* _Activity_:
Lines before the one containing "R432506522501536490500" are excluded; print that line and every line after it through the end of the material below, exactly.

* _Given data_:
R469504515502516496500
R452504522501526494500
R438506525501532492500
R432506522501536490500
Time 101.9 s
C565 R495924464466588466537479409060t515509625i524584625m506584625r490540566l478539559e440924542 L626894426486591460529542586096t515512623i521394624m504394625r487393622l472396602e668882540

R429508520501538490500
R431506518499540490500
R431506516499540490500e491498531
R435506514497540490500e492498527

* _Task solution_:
R432506522501536490500
Time 101.9 s
C565 R495924464466588466537479409060t515509625i524584625m506584625r490540566l478539559e440924542 L626894426486591460529542586096t515512623i521394624m504394625r487393622l472396602e668882540

R429508520501538490500
R431506518499540490500
R431506516499540490500e491498531
R435506514497540490500e492498527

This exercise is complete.